Vers 11 et 12 ironiques. En effet, Éluard imite ici le discours des oppresseurs, qui interdisent
aux « faibles » de posséder et les persuadent qu’ils sont nés pour être dominés : « Ne
prenez rien […] / Vos mains sont faites pour vos poches et vos fronts. » Aussi ces vers
demandent-ils à être relus. L’interdiction (« Ne prenez rien ») peut être réinterprétée comme
une exhortation à « prendre », verbe que la métaphore de l’incendie invite à comprendre
dans le sens de passer à l’action. De même, si le vers 12 énonce, sur un ton neutre, le
constat de la passivité essentielle de l’homme (« Vos mains sont faites pour vos poches et
vos fronts »), il fonctionne comme une antiphrase provocante pour inciter ses destinataires à
réagir.
La mention de l’aveugle au vers 6 donne un ton comique à la formule détournée qui combine
« il fait un temps à ne pas mettre un chien dehors » et « il fait une nuit noire ». Double cécité
de l'humanité qui, aveugle, semble chercher sa route dans la « nuit noire » (= pléonasme) =>
formules hyperboliques, comble. On peut aussi voir dans cet aveugle l’aède Homère et à
travers lui le symbole du poète (Le poème « Le sourd et l’aveugle » p.54 associait déjà le
poète à l’aveugle… le sourd étant le peintre). La formule détournée sonne ironiquement
ainsi : il faut mettre les aveugles, c’est-à-dire les poètes dehors pour qu’ils disent les vérités
aux hommes, pour qu’il leur ouvre les yeux. Autre interprétation : c’est l’humanité qui est
aveugle et qui ne se rend pas compte de l’exploitation qu’elle subit. D'ailleurs, cette humanité
est aussi muette (« muets » v.10). Les « injures » qui « pourrissent » inutilement dans les
« bouches », c'est-à-dire qu'elles ne sont pas prononcées, extériorisées, reçoivent justement
le relais/relai (orthographe moderne) du poète qui sait formuler les choses.

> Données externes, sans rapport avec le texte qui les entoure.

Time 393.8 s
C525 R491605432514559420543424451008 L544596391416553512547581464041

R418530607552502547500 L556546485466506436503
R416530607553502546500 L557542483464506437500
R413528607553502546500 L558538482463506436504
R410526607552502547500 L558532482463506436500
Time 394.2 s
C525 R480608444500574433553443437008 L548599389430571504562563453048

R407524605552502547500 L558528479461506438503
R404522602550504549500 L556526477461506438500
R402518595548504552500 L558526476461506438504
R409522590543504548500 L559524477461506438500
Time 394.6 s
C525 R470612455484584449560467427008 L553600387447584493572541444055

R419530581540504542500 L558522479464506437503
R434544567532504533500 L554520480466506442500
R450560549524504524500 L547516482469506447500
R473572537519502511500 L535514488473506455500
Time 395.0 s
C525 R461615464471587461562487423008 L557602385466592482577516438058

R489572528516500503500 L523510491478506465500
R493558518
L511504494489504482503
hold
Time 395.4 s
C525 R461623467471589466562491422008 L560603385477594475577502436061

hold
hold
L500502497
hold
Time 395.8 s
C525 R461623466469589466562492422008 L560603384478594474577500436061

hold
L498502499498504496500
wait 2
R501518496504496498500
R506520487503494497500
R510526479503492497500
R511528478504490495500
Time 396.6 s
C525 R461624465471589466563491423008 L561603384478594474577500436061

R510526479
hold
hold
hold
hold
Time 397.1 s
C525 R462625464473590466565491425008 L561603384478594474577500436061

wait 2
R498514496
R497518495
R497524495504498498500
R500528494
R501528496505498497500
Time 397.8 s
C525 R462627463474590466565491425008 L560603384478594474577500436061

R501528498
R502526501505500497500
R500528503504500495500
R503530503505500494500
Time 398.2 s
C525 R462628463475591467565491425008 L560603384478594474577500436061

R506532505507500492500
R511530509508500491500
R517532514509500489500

A ce propos, le deuxième quatrain est ambigu. Eluard semble par l'ambiguïté des termes et
le chiasme avec le mot « assis » (v.7-8) rétablir la vérité. Qui sont vraiment les faibles ?
Ceux qui « tiennent le pouvoir » ! Comme dans le Traité de la servitude volontaire d'Etienne
de La Boétie, le peuple représente la force et par lâcheté se laisse gouverner par un tyran.
Ici aussi, les forts sont assis donc sont dans un état de passivité. La « reine » n'est-ce pas le
peuple ? Que peut le pouvoir, c'est-à-dire le « roi », sans l'aide du peuple ? Rappelons
qu'aux échecs, l'on doit certes protéger le roi mais que la reine est la pièce la plus forte, celle
qui peut tout. Au peuple donc de se lever et de renverser celui qui est debout.

Conclusion
« Sans rancune » témoigne des réactions d’Eluard face au spectacle d’un monde où règnent
la souffrance, le malheur, l’inégalité. Plus, toutefois, que l’injustice de ce monde, le poète y
dénonce la passivité de ses contemporains, auxquels il reproche notamment leur résignation
face à l’oppression sociale. Ainsi décrit-il la lâcheté d’un peuple de « faibles », qui se soumet
sans broncher au pouvoir de quelques-uns. La tonalité polémique du texte explique peut-
être, d’ailleurs, le choix de son titre : l’expression familière « sans rancune » pourrait bien
être une manière d’excuse que le poète adresse par avance à ses lecteurs, qu’il prend
directement à partie (volonté de franchise). Mais tel est bien le rôle qui, selon Eluard,
incombe au poète : inciter les hommes à ouvrir les yeux sur leur situation, afin de se révolter.
Aussi n’est-il guère étonnant que « Sans rancune » soit le seul poème de Capitale de la
douleur qu’Eluard choisira de faire figurer en 1952, dans Poèmes pour tous, recueil militant
destiné à un public populaire.

N.B. : On n'ignorera pas pour l'oral que le plus célèbre poème d'Eluard s'appelle « Liberté »
et qu'il est tellement connu qu'il fait partie du patrimoine français. Allez le relire dans un
manuel ou sur internet éventuellement.